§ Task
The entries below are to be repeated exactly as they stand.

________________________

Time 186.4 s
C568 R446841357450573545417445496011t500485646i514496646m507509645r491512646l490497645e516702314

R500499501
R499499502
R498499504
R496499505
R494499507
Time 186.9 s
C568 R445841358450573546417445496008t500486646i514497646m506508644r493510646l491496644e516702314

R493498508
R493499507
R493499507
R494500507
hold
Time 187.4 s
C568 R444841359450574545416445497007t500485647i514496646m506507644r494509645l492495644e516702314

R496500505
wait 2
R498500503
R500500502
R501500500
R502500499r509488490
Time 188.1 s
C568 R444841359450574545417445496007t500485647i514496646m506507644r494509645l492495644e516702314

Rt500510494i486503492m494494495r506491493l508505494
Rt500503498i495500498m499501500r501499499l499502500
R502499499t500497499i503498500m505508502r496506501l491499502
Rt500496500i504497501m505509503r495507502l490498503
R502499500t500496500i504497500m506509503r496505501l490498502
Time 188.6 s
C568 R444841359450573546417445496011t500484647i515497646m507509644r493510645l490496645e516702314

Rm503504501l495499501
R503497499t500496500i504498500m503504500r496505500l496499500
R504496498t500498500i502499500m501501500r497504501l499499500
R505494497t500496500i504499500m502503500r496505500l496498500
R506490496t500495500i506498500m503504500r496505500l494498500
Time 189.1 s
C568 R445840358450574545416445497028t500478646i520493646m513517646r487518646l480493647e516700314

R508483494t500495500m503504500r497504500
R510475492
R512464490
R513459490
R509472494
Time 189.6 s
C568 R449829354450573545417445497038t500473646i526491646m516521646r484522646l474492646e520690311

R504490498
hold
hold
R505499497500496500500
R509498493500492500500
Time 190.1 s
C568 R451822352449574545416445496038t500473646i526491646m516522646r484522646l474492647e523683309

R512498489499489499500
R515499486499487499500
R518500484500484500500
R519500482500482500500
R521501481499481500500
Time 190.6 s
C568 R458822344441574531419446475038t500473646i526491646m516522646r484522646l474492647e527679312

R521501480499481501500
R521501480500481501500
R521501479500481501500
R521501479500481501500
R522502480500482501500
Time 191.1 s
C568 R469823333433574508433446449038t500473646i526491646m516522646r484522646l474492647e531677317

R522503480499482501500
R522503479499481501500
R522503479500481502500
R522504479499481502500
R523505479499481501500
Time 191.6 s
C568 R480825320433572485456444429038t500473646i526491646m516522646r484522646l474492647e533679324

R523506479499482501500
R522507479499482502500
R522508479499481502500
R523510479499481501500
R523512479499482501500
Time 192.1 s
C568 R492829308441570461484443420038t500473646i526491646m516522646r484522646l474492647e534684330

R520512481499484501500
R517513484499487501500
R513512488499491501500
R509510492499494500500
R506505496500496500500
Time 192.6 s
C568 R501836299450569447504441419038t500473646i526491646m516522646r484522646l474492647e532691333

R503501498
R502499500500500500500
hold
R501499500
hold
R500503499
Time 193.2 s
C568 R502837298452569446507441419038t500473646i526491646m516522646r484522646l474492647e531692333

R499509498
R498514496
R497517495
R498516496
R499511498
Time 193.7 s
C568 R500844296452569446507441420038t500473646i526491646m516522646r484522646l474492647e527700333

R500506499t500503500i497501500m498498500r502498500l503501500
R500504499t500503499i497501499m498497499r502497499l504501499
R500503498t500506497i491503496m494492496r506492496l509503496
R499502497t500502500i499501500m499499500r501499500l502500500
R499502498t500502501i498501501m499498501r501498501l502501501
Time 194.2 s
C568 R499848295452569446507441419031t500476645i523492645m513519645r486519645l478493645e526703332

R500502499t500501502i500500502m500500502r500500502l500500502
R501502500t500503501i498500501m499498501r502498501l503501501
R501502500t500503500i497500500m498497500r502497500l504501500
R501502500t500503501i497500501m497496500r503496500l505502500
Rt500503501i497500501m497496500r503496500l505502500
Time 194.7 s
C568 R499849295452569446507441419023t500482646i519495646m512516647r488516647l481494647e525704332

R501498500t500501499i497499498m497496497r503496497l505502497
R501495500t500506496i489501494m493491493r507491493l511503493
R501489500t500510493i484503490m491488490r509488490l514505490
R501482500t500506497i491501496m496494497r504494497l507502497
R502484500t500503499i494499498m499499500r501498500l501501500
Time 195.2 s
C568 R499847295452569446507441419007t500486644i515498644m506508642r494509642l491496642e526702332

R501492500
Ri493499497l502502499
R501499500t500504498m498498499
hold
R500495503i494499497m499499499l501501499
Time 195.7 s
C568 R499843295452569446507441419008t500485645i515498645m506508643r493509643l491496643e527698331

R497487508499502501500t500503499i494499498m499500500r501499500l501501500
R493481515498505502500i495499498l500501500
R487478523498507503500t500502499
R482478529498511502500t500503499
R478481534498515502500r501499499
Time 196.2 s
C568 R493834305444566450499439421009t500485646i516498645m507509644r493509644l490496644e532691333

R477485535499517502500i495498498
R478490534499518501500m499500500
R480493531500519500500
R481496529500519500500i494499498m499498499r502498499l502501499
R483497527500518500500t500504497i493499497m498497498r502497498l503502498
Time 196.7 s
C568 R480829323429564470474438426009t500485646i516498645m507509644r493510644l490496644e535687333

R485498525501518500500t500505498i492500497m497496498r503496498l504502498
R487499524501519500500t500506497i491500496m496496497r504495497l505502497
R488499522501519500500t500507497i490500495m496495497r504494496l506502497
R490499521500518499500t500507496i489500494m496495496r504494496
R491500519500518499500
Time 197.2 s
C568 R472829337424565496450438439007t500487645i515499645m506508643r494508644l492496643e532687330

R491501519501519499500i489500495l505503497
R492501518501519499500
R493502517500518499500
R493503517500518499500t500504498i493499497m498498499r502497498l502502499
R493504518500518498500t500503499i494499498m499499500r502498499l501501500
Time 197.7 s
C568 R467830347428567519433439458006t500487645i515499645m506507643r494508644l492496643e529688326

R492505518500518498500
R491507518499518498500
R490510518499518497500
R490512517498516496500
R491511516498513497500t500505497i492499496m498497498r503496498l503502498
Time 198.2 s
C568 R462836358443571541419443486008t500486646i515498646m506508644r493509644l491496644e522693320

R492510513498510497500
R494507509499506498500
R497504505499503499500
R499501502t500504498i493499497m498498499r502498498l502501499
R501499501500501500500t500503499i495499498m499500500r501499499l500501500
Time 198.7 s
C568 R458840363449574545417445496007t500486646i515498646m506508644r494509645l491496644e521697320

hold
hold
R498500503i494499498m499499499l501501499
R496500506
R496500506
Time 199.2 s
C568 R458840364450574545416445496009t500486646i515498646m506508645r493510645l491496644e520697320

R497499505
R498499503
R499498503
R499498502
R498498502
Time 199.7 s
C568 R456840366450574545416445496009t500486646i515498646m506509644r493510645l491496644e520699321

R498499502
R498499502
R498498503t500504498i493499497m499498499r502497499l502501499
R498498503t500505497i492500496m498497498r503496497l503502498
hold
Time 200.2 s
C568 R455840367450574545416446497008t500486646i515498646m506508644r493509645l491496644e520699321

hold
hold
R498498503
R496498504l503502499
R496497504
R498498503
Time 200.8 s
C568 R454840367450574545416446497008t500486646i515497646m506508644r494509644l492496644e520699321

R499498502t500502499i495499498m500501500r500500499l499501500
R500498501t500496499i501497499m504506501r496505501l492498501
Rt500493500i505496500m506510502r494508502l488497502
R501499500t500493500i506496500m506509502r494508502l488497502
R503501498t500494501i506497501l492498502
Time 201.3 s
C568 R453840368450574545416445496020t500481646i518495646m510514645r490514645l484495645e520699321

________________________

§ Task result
Time 186.4 s
C568 R446841357450573545417445496011t500485646i514496646m507509645r491512646l490497645e516702314

R500499501
R499499502
R498499504
R496499505
R494499507
Time 186.9 s
C568 R445841358450573546417445496008t500486646i514497646m506508644r493510646l491496644e516702314

R493498508
R493499507
R493499507
R494500507
hold
Time 187.4 s
C568 R444841359450574545416445497007t500485647i514496646m506507644r494509645l492495644e516702314

R496500505
wait 2
R498500503
R500500502
R501500500
R502500499r509488490
Time 188.1 s
C568 R444841359450574545417445496007t500485647i514496646m506507644r494509645l492495644e516702314

Rt500510494i486503492m494494495r506491493l508505494
Rt500503498i495500498m499501500r501499499l499502500
R502499499t500497499i503498500m505508502r496506501l491499502
Rt500496500i504497501m505509503r495507502l490498503
R502499500t500496500i504497500m506509503r496505501l490498502
Time 188.6 s
C568 R444841359450573546417445496011t500484647i515497646m507509644r493510645l490496645e516702314

Rm503504501l495499501
R503497499t500496500i504498500m503504500r496505500l496499500
R504496498t500498500i502499500m501501500r497504501l499499500
R505494497t500496500i504499500m502503500r496505500l496498500
R506490496t500495500i506498500m503504500r496505500l494498500
Time 189.1 s
C568 R445840358450574545416445497028t500478646i520493646m513517646r487518646l480493647e516700314

R508483494t500495500m503504500r497504500
R510475492
R512464490
R513459490
R509472494
Time 189.6 s
C568 R449829354450573545417445497038t500473646i526491646m516521646r484522646l474492646e520690311

R504490498
hold
hold
R505499497500496500500
R509498493500492500500
Time 190.1 s
C568 R451822352449574545416445496038t500473646i526491646m516522646r484522646l474492647e523683309

R512498489499489499500
R515499486499487499500
R518500484500484500500
R519500482500482500500
R521501481499481500500
Time 190.6 s
C568 R458822344441574531419446475038t500473646i526491646m516522646r484522646l474492647e527679312

R521501480499481501500
R521501480500481501500
R521501479500481501500
R521501479500481501500
R522502480500482501500
Time 191.1 s
C568 R469823333433574508433446449038t500473646i526491646m516522646r484522646l474492647e531677317

R522503480499482501500
R522503479499481501500
R522503479500481502500
R522504479499481502500
R523505479499481501500
Time 191.6 s
C568 R480825320433572485456444429038t500473646i526491646m516522646r484522646l474492647e533679324

R523506479499482501500
R522507479499482502500
R522508479499481502500
R523510479499481501500
R523512479499482501500
Time 192.1 s
C568 R492829308441570461484443420038t500473646i526491646m516522646r484522646l474492647e534684330

R520512481499484501500
R517513484499487501500
R513512488499491501500
R509510492499494500500
R506505496500496500500
Time 192.6 s
C568 R501836299450569447504441419038t500473646i526491646m516522646r484522646l474492647e532691333

R503501498
R502499500500500500500
hold
R501499500
hold
R500503499
Time 193.2 s
C568 R502837298452569446507441419038t500473646i526491646m516522646r484522646l474492647e531692333

R499509498
R498514496
R497517495
R498516496
R499511498
Time 193.7 s
C568 R500844296452569446507441420038t500473646i526491646m516522646r484522646l474492647e527700333

R500506499t500503500i497501500m498498500r502498500l503501500
R500504499t500503499i497501499m498497499r502497499l504501499
R500503498t500506497i491503496m494492496r506492496l509503496
R499502497t500502500i499501500m499499500r501499500l502500500
R499502498t500502501i498501501m499498501r501498501l502501501
Time 194.2 s
C568 R499848295452569446507441419031t500476645i523492645m513519645r486519645l478493645e526703332

R500502499t500501502i500500502m500500502r500500502l500500502
R501502500t500503501i498500501m499498501r502498501l503501501
R501502500t500503500i497500500m498497500r502497500l504501500
R501502500t500503501i497500501m497496500r503496500l505502500
Rt500503501i497500501m497496500r503496500l505502500
Time 194.7 s
C568 R499849295452569446507441419023t500482646i519495646m512516647r488516647l481494647e525704332

R501498500t500501499i497499498m497496497r503496497l505502497
R501495500t500506496i489501494m493491493r507491493l511503493
R501489500t500510493i484503490m491488490r509488490l514505490
R501482500t500506497i491501496m496494497r504494497l507502497
R502484500t500503499i494499498m499499500r501498500l501501500
Time 195.2 s
C568 R499847295452569446507441419007t500486644i515498644m506508642r494509642l491496642e526702332

R501492500
Ri493499497l502502499
R501499500t500504498m498498499
hold
R500495503i494499497m499499499l501501499
Time 195.7 s
C568 R499843295452569446507441419008t500485645i515498645m506508643r493509643l491496643e527698331

R497487508499502501500t500503499i494499498m499500500r501499500l501501500
R493481515498505502500i495499498l500501500
R487478523498507503500t500502499
R482478529498511502500t500503499
R478481534498515502500r501499499
Time 196.2 s
C568 R493834305444566450499439421009t500485646i516498645m507509644r493509644l490496644e532691333

R477485535499517502500i495498498
R478490534499518501500m499500500
R480493531500519500500
R481496529500519500500i494499498m499498499r502498499l502501499
R483497527500518500500t500504497i493499497m498497498r502497498l503502498
Time 196.7 s
C568 R480829323429564470474438426009t500485646i516498645m507509644r493510644l490496644e535687333

R485498525501518500500t500505498i492500497m497496498r503496498l504502498
R487499524501519500500t500506497i491500496m496496497r504495497l505502497
R488499522501519500500t500507497i490500495m496495497r504494496l506502497
R490499521500518499500t500507496i489500494m496495496r504494496
R491500519500518499500
Time 197.2 s
C568 R472829337424565496450438439007t500487645i515499645m506508643r494508644l492496643e532687330

R491501519501519499500i489500495l505503497
R492501518501519499500
R493502517500518499500
R493503517500518499500t500504498i493499497m498498499r502497498l502502499
R493504518500518498500t500503499i494499498m499499500r502498499l501501500
Time 197.7 s
C568 R467830347428567519433439458006t500487645i515499645m506507643r494508644l492496643e529688326

R492505518500518498500
R491507518499518498500
R490510518499518497500
R490512517498516496500
R491511516498513497500t500505497i492499496m498497498r503496498l503502498
Time 198.2 s
C568 R462836358443571541419443486008t500486646i515498646m506508644r493509644l491496644e522693320

R492510513498510497500
R494507509499506498500
R497504505499503499500
R499501502t500504498i493499497m498498499r502498498l502501499
R501499501500501500500t500503499i495499498m499500500r501499499l500501500
Time 198.7 s
C568 R458840363449574545417445496007t500486646i515498646m506508644r494509645l491496644e521697320

hold
hold
R498500503i494499498m499499499l501501499
R496500506
R496500506
Time 199.2 s
C568 R458840364450574545416445496009t500486646i515498646m506508645r493510645l491496644e520697320

R497499505
R498499503
R499498503
R499498502
R498498502
Time 199.7 s
C568 R456840366450574545416445496009t500486646i515498646m506509644r493510645l491496644e520699321

R498499502
R498499502
R498498503t500504498i493499497m499498499r502497499l502501499
R498498503t500505497i492500496m498497498r503496497l503502498
hold
Time 200.2 s
C568 R455840367450574545416446497008t500486646i515498646m506508644r493509645l491496644e520699321

hold
hold
R498498503
R496498504l503502499
R496497504
R498498503
Time 200.8 s
C568 R454840367450574545416446497008t500486646i515497646m506508644r494509644l492496644e520699321

R499498502t500502499i495499498m500501500r500500499l499501500
R500498501t500496499i501497499m504506501r496505501l492498501
Rt500493500i505496500m506510502r494508502l488497502
R501499500t500493500i506496500m506509502r494508502l488497502
R503501498t500494501i506497501l492498502
Time 201.3 s
C568 R453840368450574545416445496020t500481646i518495646m510514645r490514645l484495645e520699321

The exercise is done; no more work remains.